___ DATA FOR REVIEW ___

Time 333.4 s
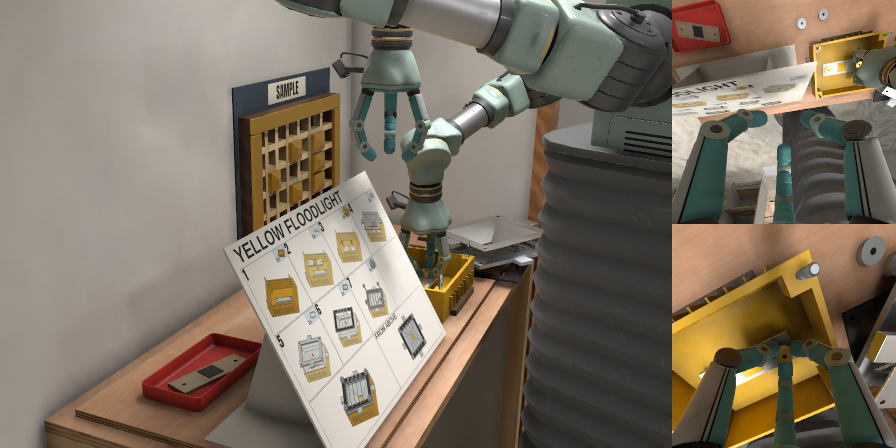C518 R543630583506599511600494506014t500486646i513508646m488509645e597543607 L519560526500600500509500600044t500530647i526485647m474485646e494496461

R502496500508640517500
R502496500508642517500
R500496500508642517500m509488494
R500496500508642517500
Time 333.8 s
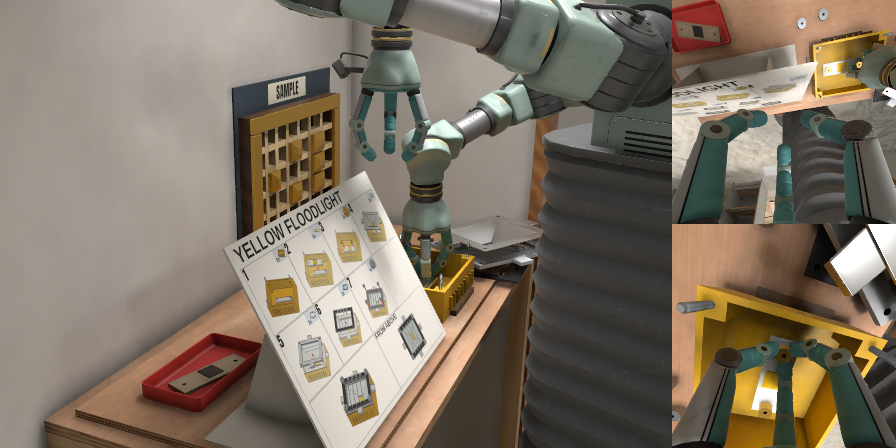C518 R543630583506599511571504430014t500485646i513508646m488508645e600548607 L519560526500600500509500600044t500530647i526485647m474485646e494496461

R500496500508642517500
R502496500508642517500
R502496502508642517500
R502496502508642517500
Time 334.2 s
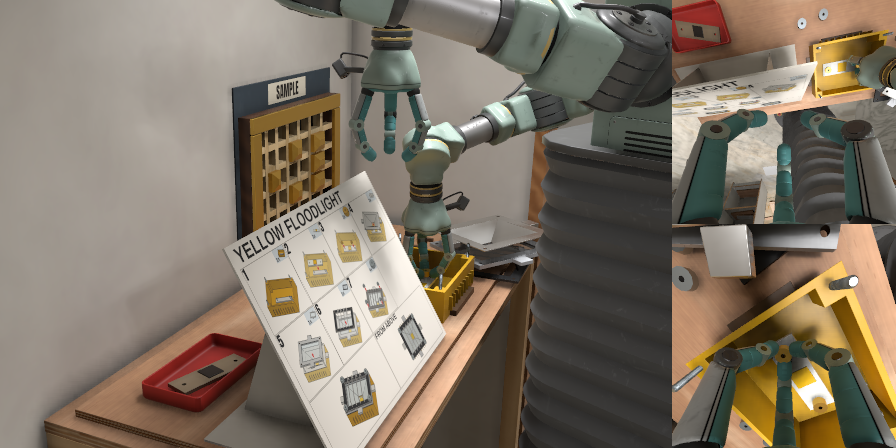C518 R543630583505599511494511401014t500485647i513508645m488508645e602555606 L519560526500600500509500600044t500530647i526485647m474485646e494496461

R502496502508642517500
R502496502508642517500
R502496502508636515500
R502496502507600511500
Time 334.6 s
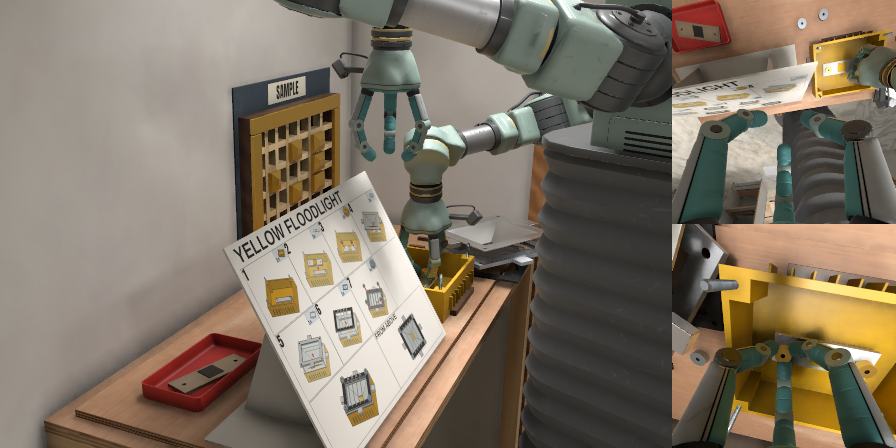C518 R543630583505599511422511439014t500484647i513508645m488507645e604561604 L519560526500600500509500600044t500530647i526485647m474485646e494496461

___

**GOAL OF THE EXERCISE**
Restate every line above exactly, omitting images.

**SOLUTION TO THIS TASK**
Time 333.4 s
C518 R543630583506599511600494506014t500486646i513508646m488509645e597543607 L519560526500600500509500600044t500530647i526485647m474485646e494496461

R502496500508640517500
R502496500508642517500
R500496500508642517500m509488494
R500496500508642517500
Time 333.8 s
C518 R543630583506599511571504430014t500485646i513508646m488508645e600548607 L519560526500600500509500600044t500530647i526485647m474485646e494496461

R500496500508642517500
R502496500508642517500
R502496502508642517500
R502496502508642517500
Time 334.2 s
C518 R543630583505599511494511401014t500485647i513508645m488508645e602555606 L519560526500600500509500600044t500530647i526485647m474485646e494496461

R502496502508642517500
R502496502508642517500
R502496502508636515500
R502496502507600511500
Time 334.6 s
C518 R543630583505599511422511439014t500484647i513508645m488507645e604561604 L519560526500600500509500600044t500530647i526485647m474485646e494496461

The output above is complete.